Common Lisp - CCL, why a warning when passing a global to a local function?

Question

I'm learning Common Lisp, using CCL. I get a warning when I use a global variable locally. Why does CCL provide this functionality? What is the purpose of this?

(setf n 75)

;;;This function works, but gets a warning about
;;;n being an undeclared free variable.
(defun use-global ()

(write n)
)

;;;This function works without warnings.
(defun global-to-local (x)

(write x)
)

(use-global)
(global-to-local n)

Answer 1

Setf and setq do not introduce new variables, they modify existing ones.

In order to define something like global variables, use defvar or defparameter . These are conventionally written with a leading and ending * , and they are automatically declared globally special . This means that whenever you re-bind them, this binding is in effect for the entire call stack above it, whatever functions you call from there etc..

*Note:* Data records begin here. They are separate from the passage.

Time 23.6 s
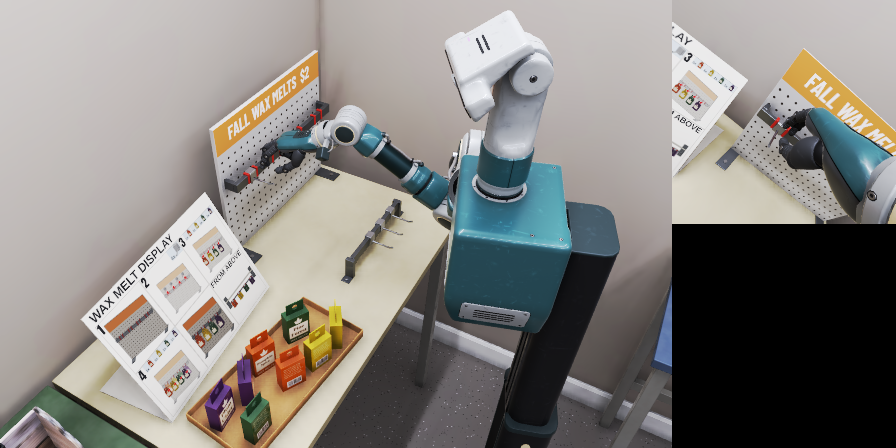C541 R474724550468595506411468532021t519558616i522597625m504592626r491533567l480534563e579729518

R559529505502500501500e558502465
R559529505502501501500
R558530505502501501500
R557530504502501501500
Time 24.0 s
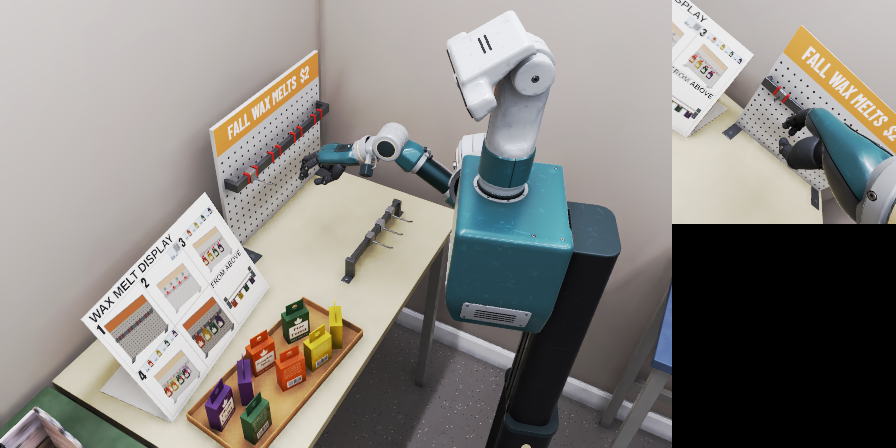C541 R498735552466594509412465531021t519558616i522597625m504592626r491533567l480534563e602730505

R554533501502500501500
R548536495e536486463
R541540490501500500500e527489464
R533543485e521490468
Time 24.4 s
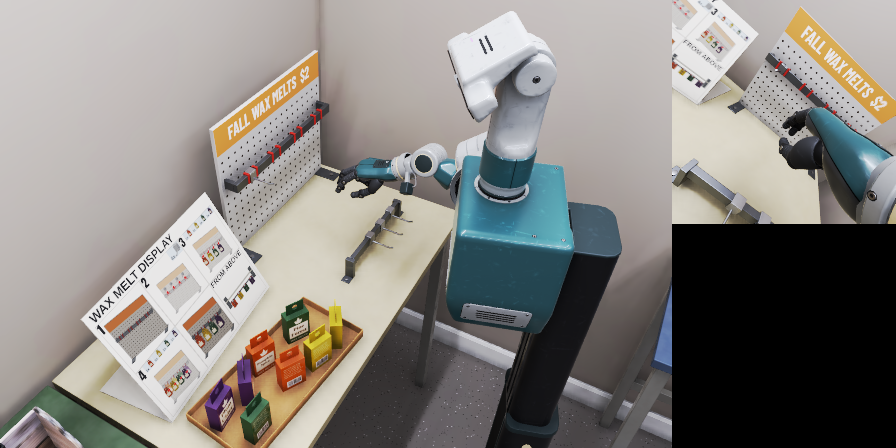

In your example, the toplevel setf did not do that, so when compiling the function use-global , the compiler does not see that n is meant as such and issues the warning. In correct and idiomatic Common Lisp code, this warning should generally be treated as an error, since it then indicates a misspelling or typo.

Answer 2

The warning provides little value. The variable is bound by a prior top-level assignment, which creates a binding in the global environment making that variable a global variable. It simply being accessed, which is likely what is intended by the programmer.

An unbound variable warning is very valuable when no definition of a variable is seen because it catches misspellings of variable references. But a top-level setf or setq should be noticed by the implementation and treated as a definition.

It is useful to have a warning for cases when a variable is defined by a top-level setf and then later subject to a let :

(setf n 42)

(let ((n 43)) (func))

Here, it looks like the programmer might be expecting n to be a special variable, but it wasn't defined that way. func will see the top level binding of n which holds 42, and not the lexical n which holds 43. So there is a good reason to have a diagnostic here. The intent of the code requires n to have been declared via defvar or defparameter , or proclaimed special.

(Of course, we cannot warn about (let ((n 43)) ...) when no top-level n has been seen, because this is the usual situation for the vast majority of lexical variables.)

There is a bit of a defect in ANSI Common Lisp in that the section 3.1.2.1.1 Symbols as Forms says that there are only three kinds of variables: dynamic, lexical and constant. A dynamic variable is one that is declared special, and so according to this reasoning, setf is not enough to create a dynamic variable. However, section 3.1.1.1 clearly spells out that there exists a global environment. Confusingly, it says that it contains bindings that have indefinite extent and scope, and that it contains dynamic variables. But then "dynamic variable" is defined in the glossary as being a variable with a binding in the dynamic environment, and a dynamic environment is defined as containing bindings with "dynamic extent". So that can't be the global environment. You know, that one which 3.1.1.1 says contains dynamic variables!

Anyway, all this ANSI confusion has created the misconception that setf or setq cannot create a variable, which lends support to bogus compiler diagnostics.

Answer 3

Quick googling suggests in Common Lisp is it done as something like:

(defvar *n* 75)

(defun use-global () (write *n*))

(use-global)

Note the asterisk that decorate global names by convention.